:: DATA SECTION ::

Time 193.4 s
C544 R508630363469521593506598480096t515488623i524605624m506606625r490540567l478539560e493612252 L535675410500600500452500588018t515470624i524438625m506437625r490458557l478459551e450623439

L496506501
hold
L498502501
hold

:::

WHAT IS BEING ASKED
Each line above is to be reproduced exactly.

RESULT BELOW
Time 193.4 s
C544 R508630363469521593506598480096t515488623i524605624m506606625r490540567l478539560e493612252 L535675410500600500452500588018t515470624i524438625m506437625r490458557l478459551e450623439

L496506501
hold
L498502501
hold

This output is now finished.